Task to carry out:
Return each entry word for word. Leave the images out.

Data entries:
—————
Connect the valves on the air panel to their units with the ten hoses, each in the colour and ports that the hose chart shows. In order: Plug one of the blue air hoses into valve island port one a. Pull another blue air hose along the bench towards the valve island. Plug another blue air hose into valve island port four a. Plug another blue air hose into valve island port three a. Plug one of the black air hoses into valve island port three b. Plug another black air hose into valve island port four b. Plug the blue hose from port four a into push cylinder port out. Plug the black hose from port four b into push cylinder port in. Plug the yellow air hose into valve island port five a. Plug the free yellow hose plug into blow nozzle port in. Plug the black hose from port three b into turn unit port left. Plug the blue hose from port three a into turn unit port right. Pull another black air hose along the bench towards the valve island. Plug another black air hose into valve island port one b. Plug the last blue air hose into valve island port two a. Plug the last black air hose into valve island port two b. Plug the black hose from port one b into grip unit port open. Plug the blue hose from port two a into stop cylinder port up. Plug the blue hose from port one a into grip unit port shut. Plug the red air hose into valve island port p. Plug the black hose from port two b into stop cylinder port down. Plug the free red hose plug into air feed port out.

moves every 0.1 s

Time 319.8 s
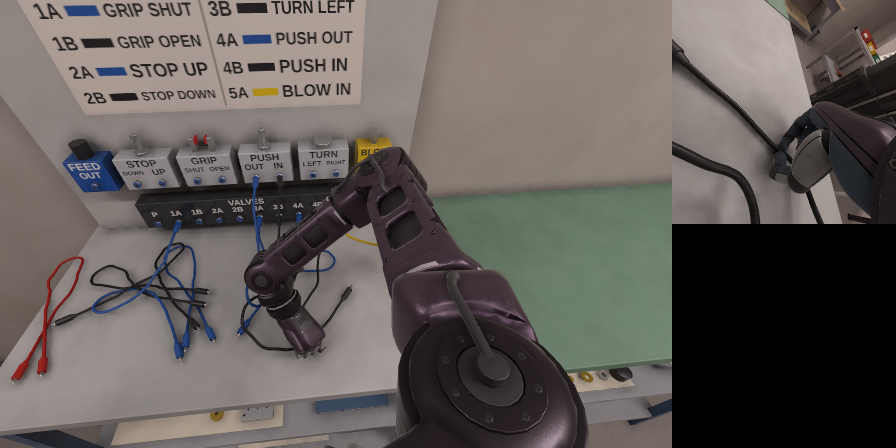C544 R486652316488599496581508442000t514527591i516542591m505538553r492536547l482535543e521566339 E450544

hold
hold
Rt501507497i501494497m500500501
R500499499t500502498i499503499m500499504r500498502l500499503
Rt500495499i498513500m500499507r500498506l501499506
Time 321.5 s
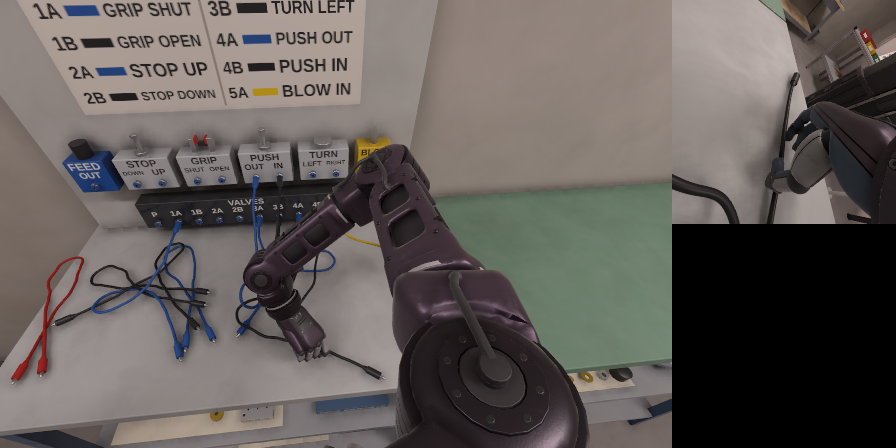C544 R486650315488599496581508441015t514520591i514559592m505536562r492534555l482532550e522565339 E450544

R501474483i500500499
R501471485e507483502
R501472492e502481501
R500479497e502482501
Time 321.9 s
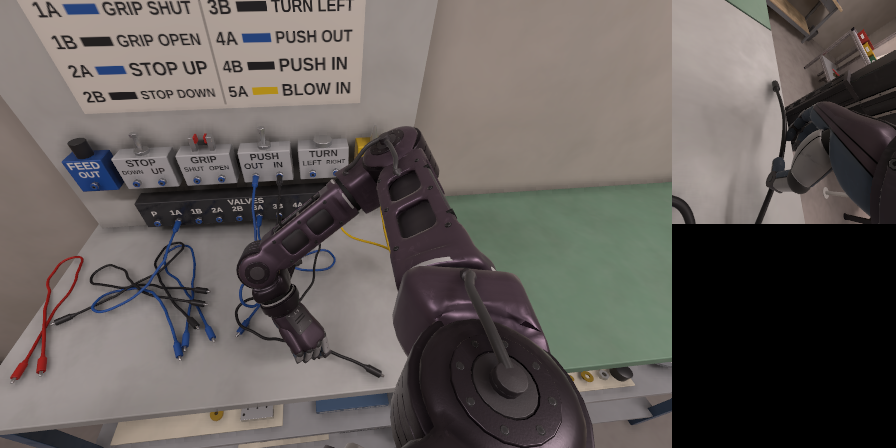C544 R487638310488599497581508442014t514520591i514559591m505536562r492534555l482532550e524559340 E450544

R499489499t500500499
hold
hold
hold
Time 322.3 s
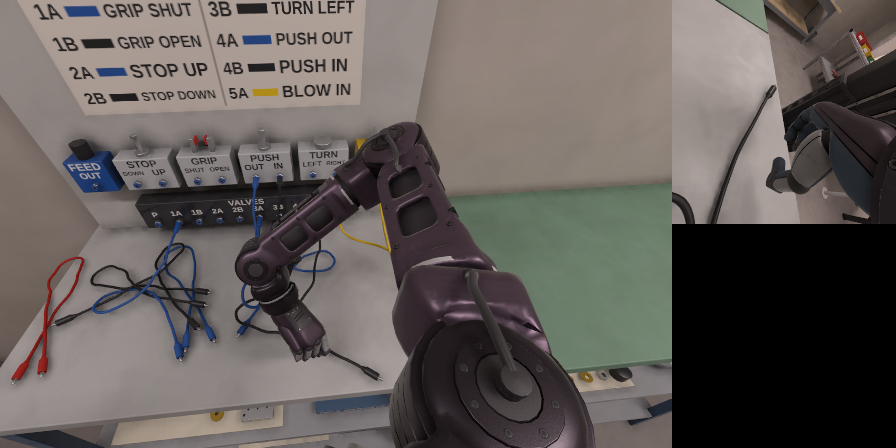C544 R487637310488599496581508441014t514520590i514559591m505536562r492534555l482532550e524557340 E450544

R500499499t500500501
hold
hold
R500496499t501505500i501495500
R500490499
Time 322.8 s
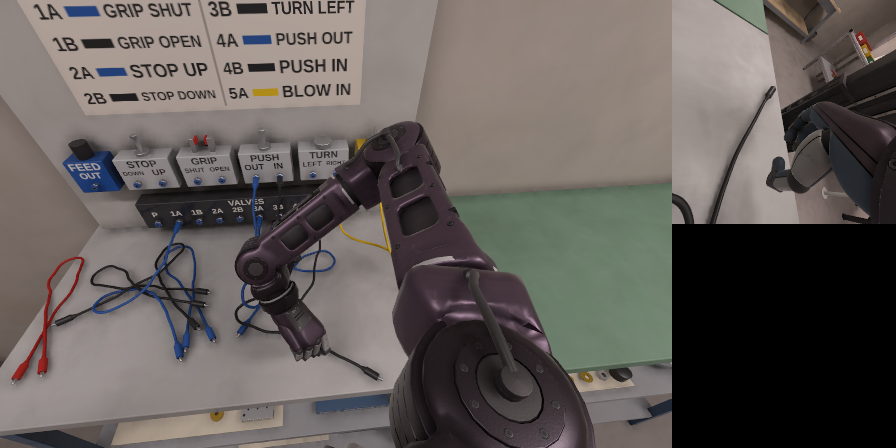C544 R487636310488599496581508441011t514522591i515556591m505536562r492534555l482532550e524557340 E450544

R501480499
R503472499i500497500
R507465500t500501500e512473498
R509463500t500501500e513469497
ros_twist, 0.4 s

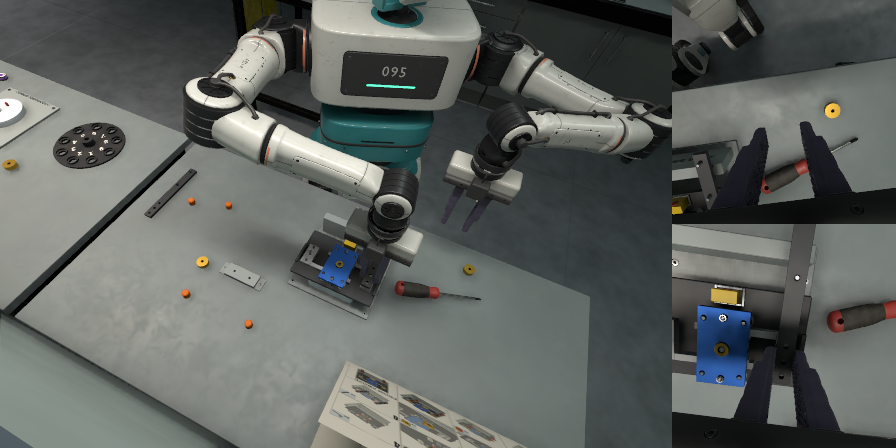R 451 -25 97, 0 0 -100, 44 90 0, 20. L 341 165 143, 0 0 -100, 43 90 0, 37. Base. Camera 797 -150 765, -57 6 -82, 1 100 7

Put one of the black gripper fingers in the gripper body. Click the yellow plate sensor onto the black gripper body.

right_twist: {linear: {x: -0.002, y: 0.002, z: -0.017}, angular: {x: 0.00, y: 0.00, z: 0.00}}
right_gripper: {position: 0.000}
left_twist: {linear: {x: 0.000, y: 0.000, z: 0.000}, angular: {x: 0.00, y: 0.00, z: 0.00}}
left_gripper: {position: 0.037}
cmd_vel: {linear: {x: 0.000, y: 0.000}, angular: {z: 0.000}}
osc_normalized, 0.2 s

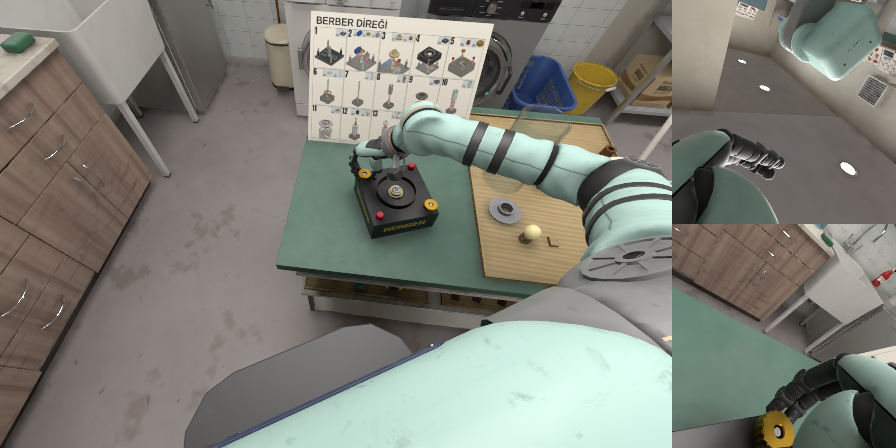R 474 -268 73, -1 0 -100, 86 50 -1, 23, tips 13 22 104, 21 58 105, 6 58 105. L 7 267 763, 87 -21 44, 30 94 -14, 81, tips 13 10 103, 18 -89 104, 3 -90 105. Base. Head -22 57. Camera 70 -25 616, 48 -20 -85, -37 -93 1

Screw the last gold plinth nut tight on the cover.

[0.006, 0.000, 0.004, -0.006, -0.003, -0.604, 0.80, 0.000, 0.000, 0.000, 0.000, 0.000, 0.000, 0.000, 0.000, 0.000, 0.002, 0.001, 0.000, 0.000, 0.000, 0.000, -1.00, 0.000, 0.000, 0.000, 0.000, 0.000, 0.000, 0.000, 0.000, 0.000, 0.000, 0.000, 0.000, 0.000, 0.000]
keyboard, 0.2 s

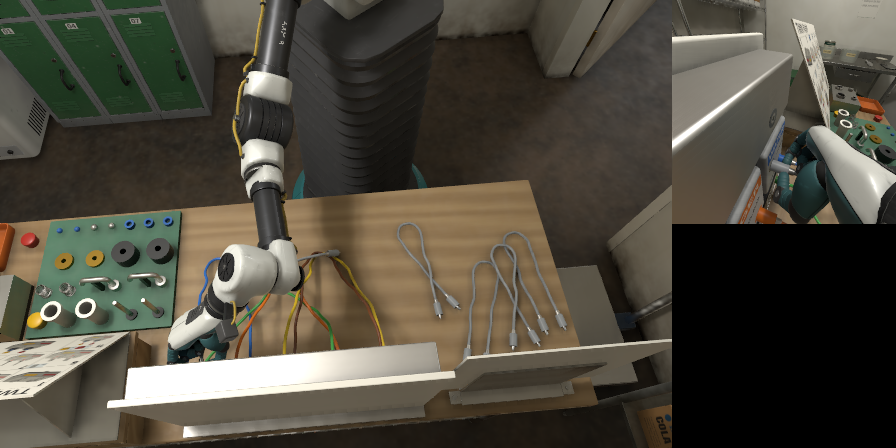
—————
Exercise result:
Connect the valves on the air panel to their units with the ten hoses, each in the colour and ports that the hose chart shows. In order: Plug one of the blue air hoses into valve island port one a. Pull another blue air hose along the bench towards the valve island. Plug another blue air hose into valve island port four a. Plug another blue air hose into valve island port three a. Plug one of the black air hoses into valve island port three b. Plug another black air hose into valve island port four b. Plug the blue hose from port four a into push cylinder port out. Plug the black hose from port four b into push cylinder port in. Plug the yellow air hose into valve island port five a. Plug the free yellow hose plug into blow nozzle port in. Plug the black hose from port three b into turn unit port left. Plug the blue hose from port three a into turn unit port right. Pull another black air hose along the bench towards the valve island. Plug another black air hose into valve island port one b. Plug the last blue air hose into valve island port two a. Plug the last black air hose into valve island port two b. Plug the black hose from port one b into grip unit port open. Plug the blue hose from port two a into stop cylinder port up. Plug the blue hose from port one a into grip unit port shut. Plug the red air hose into valve island port p. Plug the black hose from port two b into stop cylinder port down. Plug the free red hose plug into air feed port out.

moves every 0.1 s

Time 319.8 s
C544 R486652316488599496581508442000t514527591i516542591m505538553r492536547l482535543e521566339 E450544

hold
hold
Rt501507497i501494497m500500501
R500499499t500502498i499503499m500499504r500498502l500499503
Rt500495499i498513500m500499507r500498506l501499506
Time 321.5 s
C544 R486650315488599496581508441015t514520591i514559592m505536562r492534555l482532550e522565339 E450544

R501474483i500500499
R501471485e507483502
R501472492e502481501
R500479497e502482501
Time 321.9 s
C544 R487638310488599497581508442014t514520591i514559591m505536562r492534555l482532550e524559340 E450544

R499489499t500500499
hold
hold
hold
Time 322.3 s
C544 R487637310488599496581508441014t514520590i514559591m505536562r492534555l482532550e524557340 E450544

R500499499t500500501
hold
hold
R500496499t501505500i501495500
R500490499
Time 322.8 s
C544 R487636310488599496581508441011t514522591i515556591m505536562r492534555l482532550e524557340 E450544

R501480499
R503472499i500497500
R507465500t500501500e512473498
R509463500t500501500e513469497
ros_twist, 0.4 s

R 451 -25 97, 0 0 -100, 44 90 0, 20. L 341 165 143, 0 0 -100, 43 90 0, 37. Base. Camera 797 -150 765, -57 6 -82, 1 100 7

Put one of the black gripper fingers in the gripper body. Click the yellow plate sensor onto the black gripper body.

right_twist: {linear: {x: -0.002, y: 0.002, z: -0.017}, angular: {x: 0.00, y: 0.00, z: 0.00}}
right_gripper: {position: 0.000}
left_twist: {linear: {x: 0.000, y: 0.000, z: 0.000}, angular: {x: 0.00, y: 0.00, z: 0.00}}
left_gripper: {position: 0.037}
cmd_vel: {linear: {x: 0.000, y: 0.000}, angular: {z: 0.000}}
osc_normalized, 0.2 s

R 474 -268 73, -1 0 -100, 86 50 -1, 23, tips 13 22 104, 21 58 105, 6 58 105. L 7 267 763, 87 -21 44, 30 94 -14, 81, tips 13 10 103, 18 -89 104, 3 -90 105. Base. Head -22 57. Camera 70 -25 616, 48 -20 -85, -37 -93 1

Screw the last gold plinth nut tight on the cover.

[0.006, 0.000, 0.004, -0.006, -0.003, -0.604, 0.80, 0.000, 0.000, 0.000, 0.000, 0.000, 0.000, 0.000, 0.000, 0.000, 0.002, 0.001, 0.000, 0.000, 0.000, 0.000, -1.00, 0.000, 0.000, 0.000, 0.000, 0.000, 0.000, 0.000, 0.000, 0.000, 0.000, 0.000, 0.000, 0.000, 0.000]
keyboard, 0.2 s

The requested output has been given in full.